Bottom line Clearly, one should not conclude that policies and institutions do not matter. –Still, the fact that many of the obvious policy variables have only a modest effect on bond market development suggests that there are unlikely to be convenient short-cuts. Bond market development is a long hard slog. –By implication, the same policies that are necessary for economic development in general are also necessary for the development of domestic bond markets. But, in addition, the importance of country size and firm size raises questions about the feasibility of “bond market development in one country.” –Does this mean that LAC should follow Asia in attempting to develop bond markets at the regional level?

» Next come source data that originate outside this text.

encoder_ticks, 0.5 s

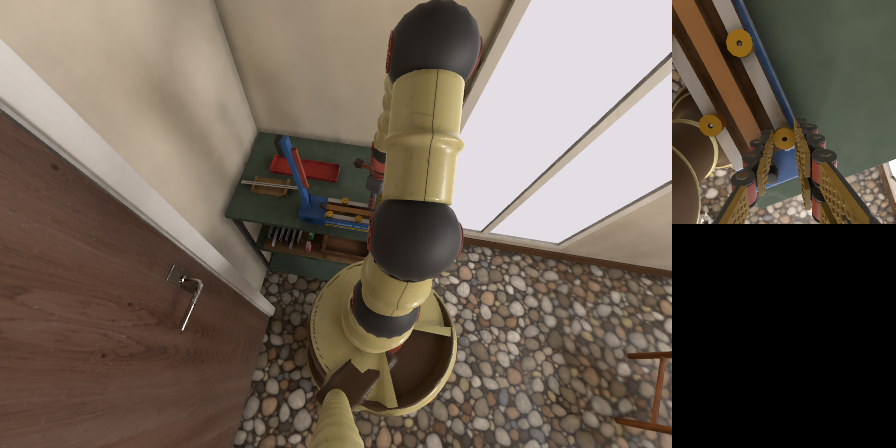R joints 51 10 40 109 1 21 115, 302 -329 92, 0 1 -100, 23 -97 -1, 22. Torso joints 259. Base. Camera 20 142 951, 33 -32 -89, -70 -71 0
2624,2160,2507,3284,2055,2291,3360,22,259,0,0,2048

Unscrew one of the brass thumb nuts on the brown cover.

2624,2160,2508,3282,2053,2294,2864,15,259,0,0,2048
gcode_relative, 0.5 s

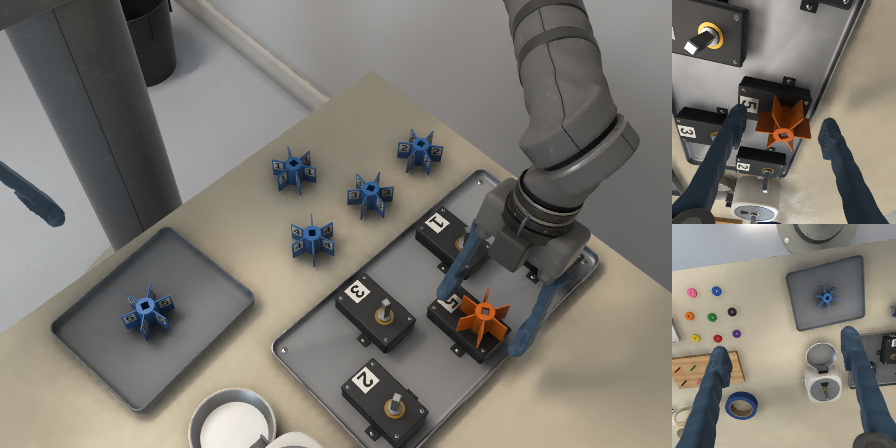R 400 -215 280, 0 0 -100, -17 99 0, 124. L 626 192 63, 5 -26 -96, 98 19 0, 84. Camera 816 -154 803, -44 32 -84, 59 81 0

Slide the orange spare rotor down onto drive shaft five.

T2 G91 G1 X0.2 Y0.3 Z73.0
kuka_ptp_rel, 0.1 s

Extra-national initiatives Asia has sought to integrate national markets regionally in order to overcome handicap of small market size. –ABF1 &2. –Regional indices and passively managed funds. –Asian Bond Markets Initiative. Latin America has not gone down this road. –In contrast to Asia, it has sought to enhance the access of its corporates to international markets. –This has included, most recently, efforts to issue government debt in local currency in New York and other centers, in the hope that corporates will be able to follow. At least, this is what is suggested by the following slide:

LA relies more on international markets (Private Sector Bonds/GDP) Left panel is LA, right panel is EA Blue is domestic, red is external

Costs and benefits of the two strategies Spreads are often lower on international markets, especially for LAC borrowers (reflecting, inter alia, weak creditor rights at home). –Thus, in the case of Colombia’s November 2004 domestic currency issue, where we can make a direct comparison, primary spreads were 20 to 50 basis points below those on comparable domestic bonds. –We see the same thing when we look at large corporates, which can often borrow more cheaply on international markets. –Thus, the LAC strategy is the obvious short-run cost-minimizing one. But does encouraging corporates to borrow on foreign markets slow the development of local market liquidity? –We find that spreads also decline with domestic market capitalization. –So the Asian strategy may be the long-run cost-minimizing one.